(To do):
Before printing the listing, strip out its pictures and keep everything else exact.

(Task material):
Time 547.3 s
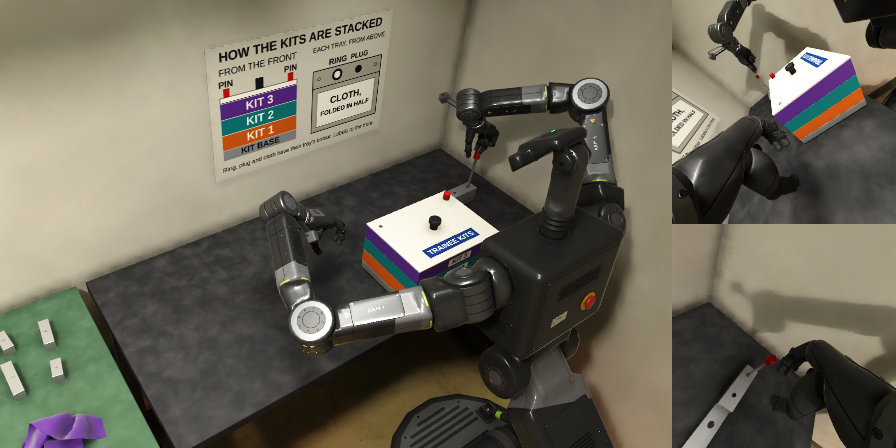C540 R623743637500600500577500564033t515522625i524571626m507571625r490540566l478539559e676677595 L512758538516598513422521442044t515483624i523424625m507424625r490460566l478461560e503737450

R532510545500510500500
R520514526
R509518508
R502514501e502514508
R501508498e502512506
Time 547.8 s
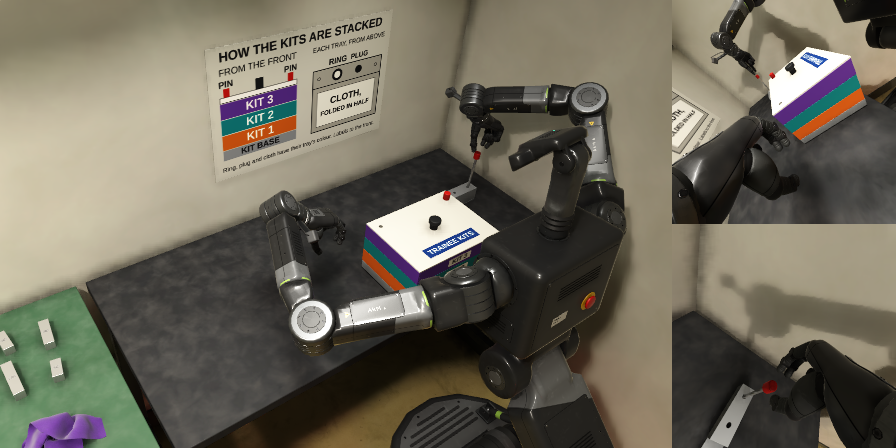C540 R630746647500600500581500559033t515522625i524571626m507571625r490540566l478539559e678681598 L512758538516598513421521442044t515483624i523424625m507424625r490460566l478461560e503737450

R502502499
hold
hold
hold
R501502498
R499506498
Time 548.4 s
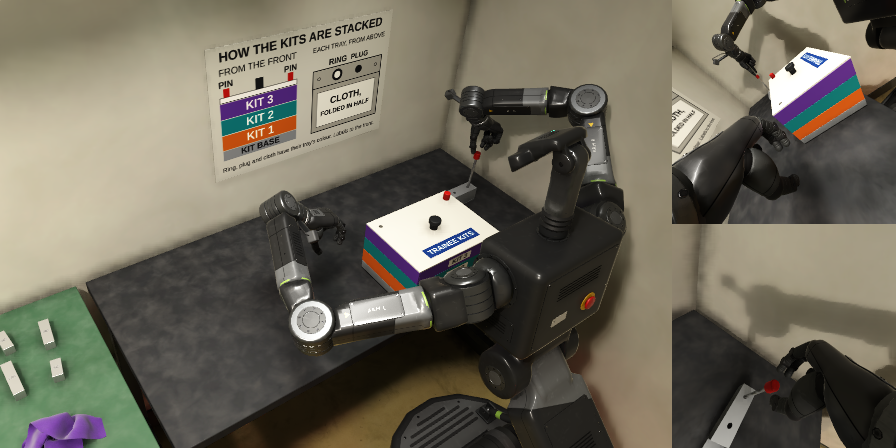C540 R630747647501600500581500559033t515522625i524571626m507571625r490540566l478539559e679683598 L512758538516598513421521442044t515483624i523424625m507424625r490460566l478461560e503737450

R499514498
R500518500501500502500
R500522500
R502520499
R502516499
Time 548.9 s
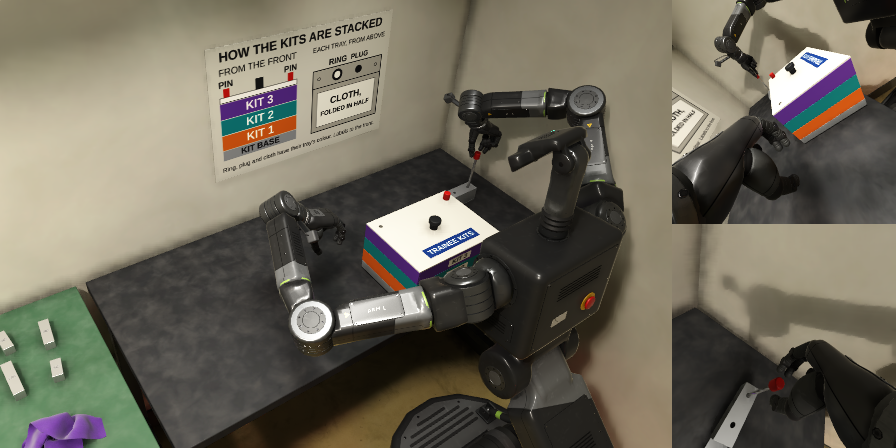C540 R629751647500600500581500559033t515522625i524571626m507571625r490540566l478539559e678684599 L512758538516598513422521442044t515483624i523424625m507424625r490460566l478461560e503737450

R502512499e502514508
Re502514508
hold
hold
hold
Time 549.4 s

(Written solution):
Time 547.3 s
C540 R623743637500600500577500564033t515522625i524571626m507571625r490540566l478539559e676677595 L512758538516598513422521442044t515483624i523424625m507424625r490460566l478461560e503737450

R532510545500510500500
R520514526
R509518508
R502514501e502514508
R501508498e502512506
Time 547.8 s
C540 R630746647500600500581500559033t515522625i524571626m507571625r490540566l478539559e678681598 L512758538516598513421521442044t515483624i523424625m507424625r490460566l478461560e503737450

R502502499
hold
hold
hold
R501502498
R499506498
Time 548.4 s
C540 R630747647501600500581500559033t515522625i524571626m507571625r490540566l478539559e679683598 L512758538516598513421521442044t515483624i523424625m507424625r490460566l478461560e503737450

R499514498
R500518500501500502500
R500522500
R502520499
R502516499
Time 548.9 s
C540 R629751647500600500581500559033t515522625i524571626m507571625r490540566l478539559e678684599 L512758538516598513422521442044t515483624i523424625m507424625r490460566l478461560e503737450

R502512499e502514508
Re502514508
hold
hold
hold
Time 549.4 s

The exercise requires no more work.